In this series of posts, we will define a small programming language using formal methods. We will also produce proofs about our definitions using the Lean theorem prover.

There are many programming languages, but most do not have a formal definition. The majority of programming languages are defined by their implementation.

An implementation of a programming language $L$ is a program $p_L$. This program $p_L$ takes the text of another program, $p$, and either produces some result based on $p$, or rejects $p$ as invalid.

We could then say $p$ is a program in the language $L$ if $p_L$, the implementation of $L$, produces output for $p$, that is, it does not reject $p$.

However, a programming language may have multiple implementations. And though these implementations may strive for compatibility between one another, it sometimes happens that different implementations behave differently given the same program as input. In such a case, which one of these implementations is the one that defines the programming language?

In fact, even in a language with only one implementation, the implementation may produce output for a given program $p$ that we judge to be “wrong”. We can then fix the bug in the implementation, but this raises the question: what defines the “right” behavior, if not the implementation?

A fix for this problem is to write a specification for the programming language. Developers then use the specification as a reference when writing implementations of the language.

Languages like C, C++, Go, and JavaScript (technically ECMAScript) are specified in this way.

However, it is possible write a specification not just with words, but with mathematics. Some examples of languages specified in this way are Standard ML, Pony, and WebAssembly.

Formally specifying a language in this way is not a trivial task, but the benefits are real.

For one, a mathematical specification is completely unambiguous.
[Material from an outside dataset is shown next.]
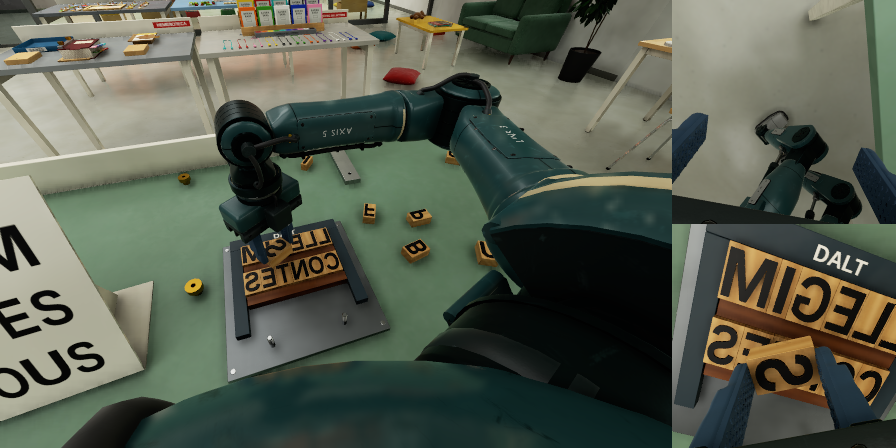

This contrasts with specifications written in human languages, which can be ambiguous. For instance: in that last sentence, what is the thing that I am saying can be ambiguous? Is it specifications or human languages?
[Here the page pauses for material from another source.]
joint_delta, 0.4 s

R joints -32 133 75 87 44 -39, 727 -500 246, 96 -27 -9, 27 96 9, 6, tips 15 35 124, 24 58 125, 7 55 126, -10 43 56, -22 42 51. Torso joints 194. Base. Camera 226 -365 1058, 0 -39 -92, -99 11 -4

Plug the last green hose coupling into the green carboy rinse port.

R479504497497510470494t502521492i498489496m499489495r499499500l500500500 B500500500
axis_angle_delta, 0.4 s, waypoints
Furthermore, using formal methods allows us to state and prove theorems about the specification. This gives us a high degree of confidence that our specification is free of bugs and mistakes.
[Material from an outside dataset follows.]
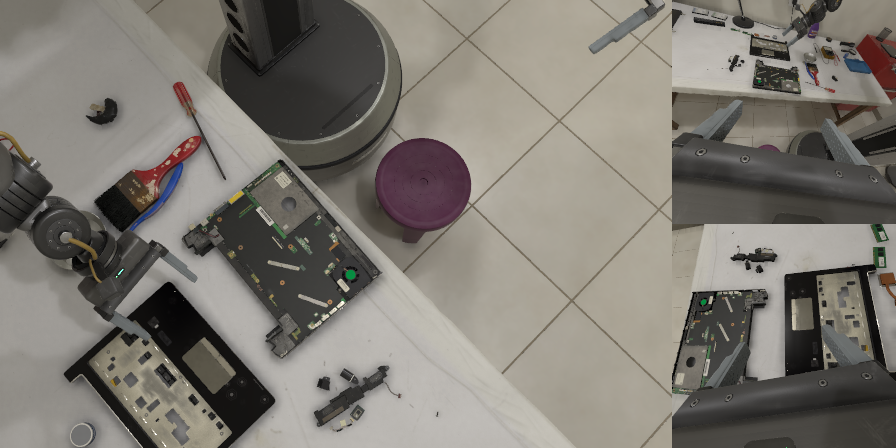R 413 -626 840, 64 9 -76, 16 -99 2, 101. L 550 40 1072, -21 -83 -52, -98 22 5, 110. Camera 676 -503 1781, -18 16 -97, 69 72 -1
Let us explore this method of specification by defining our own programming language.

First, we will give a name to our language.

There’s an excellent series of blog posts about implementing a programming language. As in that series, we’ll name our language by translating the English word “utterance” into some other human language. I’ll choose the target language to be Japanese, given my interests. Thus, we will call the language “Hatsugen”.

For now, Hatsugen will just have integers and booleans.

We’ll represent integers with integer literal expressions like $\mathsf{123}$ or $\mathsf{-456}$ or $\mathsf{0}$. There are infinitely many integers, and thus infinitely many such possible literals. Practical considerations like a maximum integer size will be ignored for now.

We’ll represent booleans with the literal expressions $\mathsf{true}$ and $\mathsf{false}$.

As one extra bit, we’ll also support a conditional expression

$\mathsf{if} \ e_1 \ \mathsf{then} \ e_2 \ \mathsf{else} \ e_3$which will evaluate the condition $e_1$ and then

- if it’s $\mathsf{true}$, evaluate $e_2$;
- if it’s $\mathsf{false}$, evaluate $e_3$.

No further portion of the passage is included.